- Good Quality -
設立が1994年と歴史は浅いのですが、以前はベガ・シシリアに葡萄を売っており、設立と同時にピングスでお馴染みのピーター・シセックをコンサルタントに任命するなど、非常に良質なワインをコンスタントに生み出しています。より上位の「ネブロ」と比較すると、この「フィンカ・ビリャクレセス」は比較的導入しやすいラインに位置しています。
ヴィンテージの影響なのか、2004年とは根本的な指向性やスタイルが異なる傾向にあり、相対的にカベルネ系の資質が色濃く反映され、全体像としてはやや細身(ある種サンジョヴェーゼっぽい体躯感かも?)で重量感もやや軽めとなっています。ビリャクレセスらしいしっかりとした造りではあるものの、どちらかというとサラリとした立ち振る舞いで、果実感や体躯内部の充足感がやや控えめな傾向にあります。

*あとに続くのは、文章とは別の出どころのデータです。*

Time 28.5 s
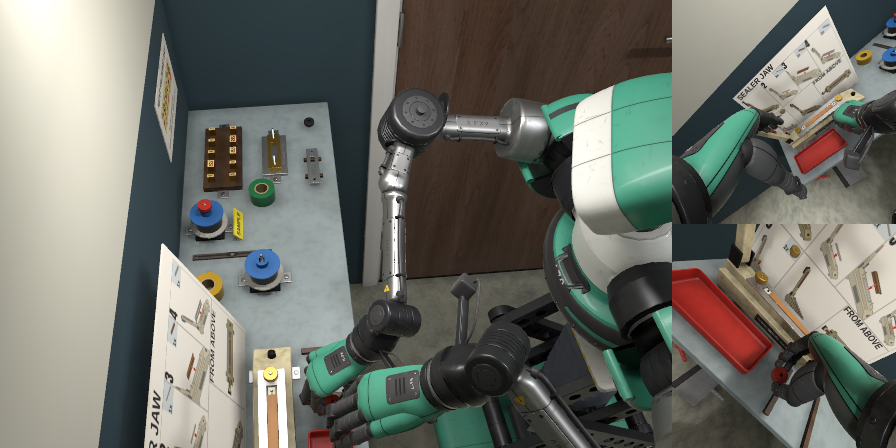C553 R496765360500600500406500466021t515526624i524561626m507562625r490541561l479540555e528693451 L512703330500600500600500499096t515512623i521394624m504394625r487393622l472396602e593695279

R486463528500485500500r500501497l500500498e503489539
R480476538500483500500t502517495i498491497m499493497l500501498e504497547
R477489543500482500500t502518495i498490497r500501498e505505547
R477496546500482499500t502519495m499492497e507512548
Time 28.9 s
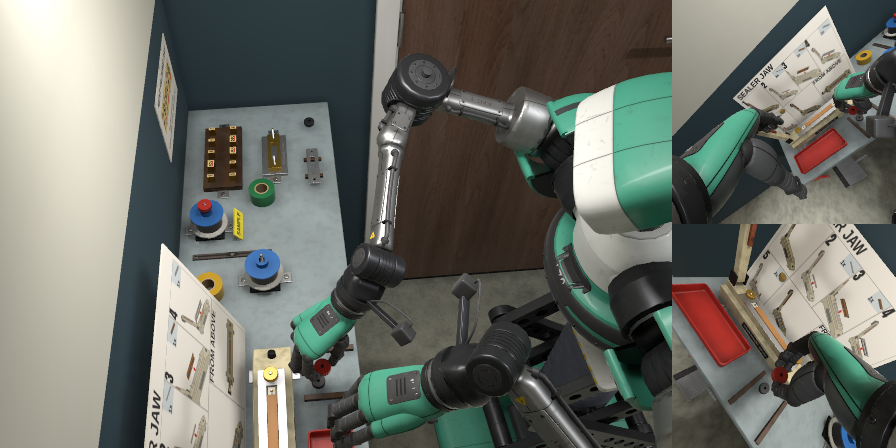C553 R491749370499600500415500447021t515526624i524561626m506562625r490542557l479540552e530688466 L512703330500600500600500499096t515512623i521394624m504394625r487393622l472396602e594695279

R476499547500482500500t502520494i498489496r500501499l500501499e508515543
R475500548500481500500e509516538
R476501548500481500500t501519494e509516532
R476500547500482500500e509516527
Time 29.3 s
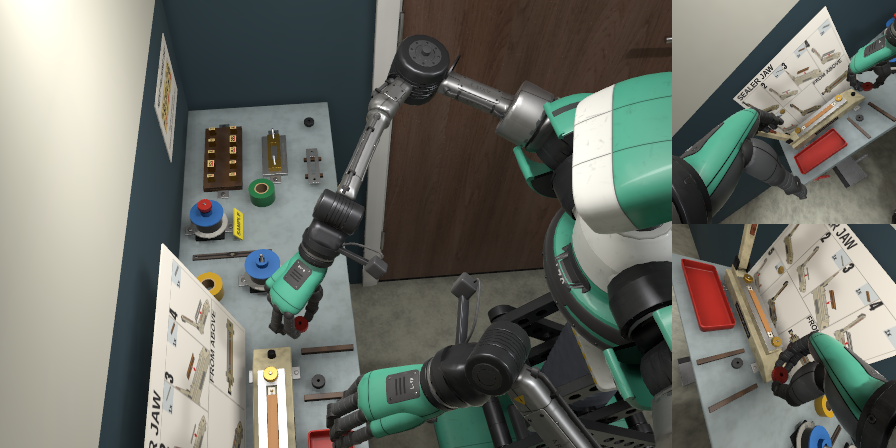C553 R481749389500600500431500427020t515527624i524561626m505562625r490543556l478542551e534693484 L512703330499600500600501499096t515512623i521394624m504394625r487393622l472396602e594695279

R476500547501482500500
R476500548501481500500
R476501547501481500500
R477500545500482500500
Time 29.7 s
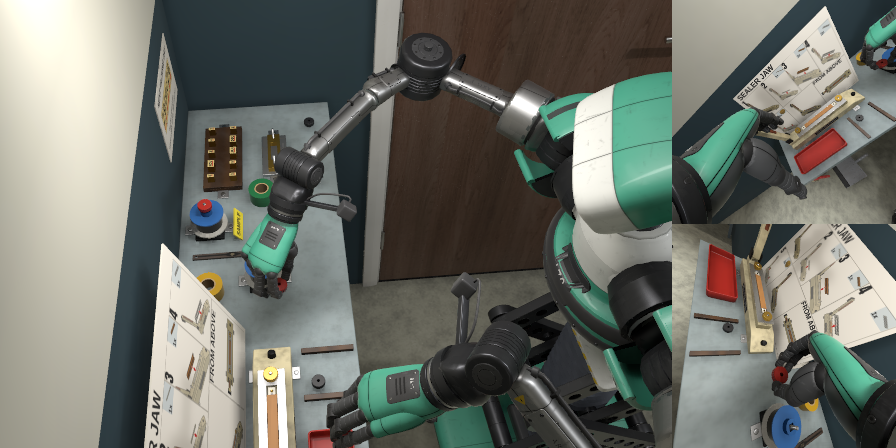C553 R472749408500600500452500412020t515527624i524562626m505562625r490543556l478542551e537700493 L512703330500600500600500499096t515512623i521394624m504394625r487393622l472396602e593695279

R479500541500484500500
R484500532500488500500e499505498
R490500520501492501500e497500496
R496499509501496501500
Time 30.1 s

しかし、それでも表層から伺える「味覚で感じる美味しさ」というのは2004年とそう大きな差はなく、単体で飲んだ場合は素直に楽しめる良質な造りとなっているので、この2005年も安心して選択してすることができそうです。ただし、テイスティング的な観点で挑んだ場合、2004年の持つ充実感の前に多少影が薄くなる傾向にあるので、あくまでも同列に比較するのではなく、しっかりと個の持つ魅力や美点を尊重するよう意識したいところです(酸味の資質の差が興味深いかも?)。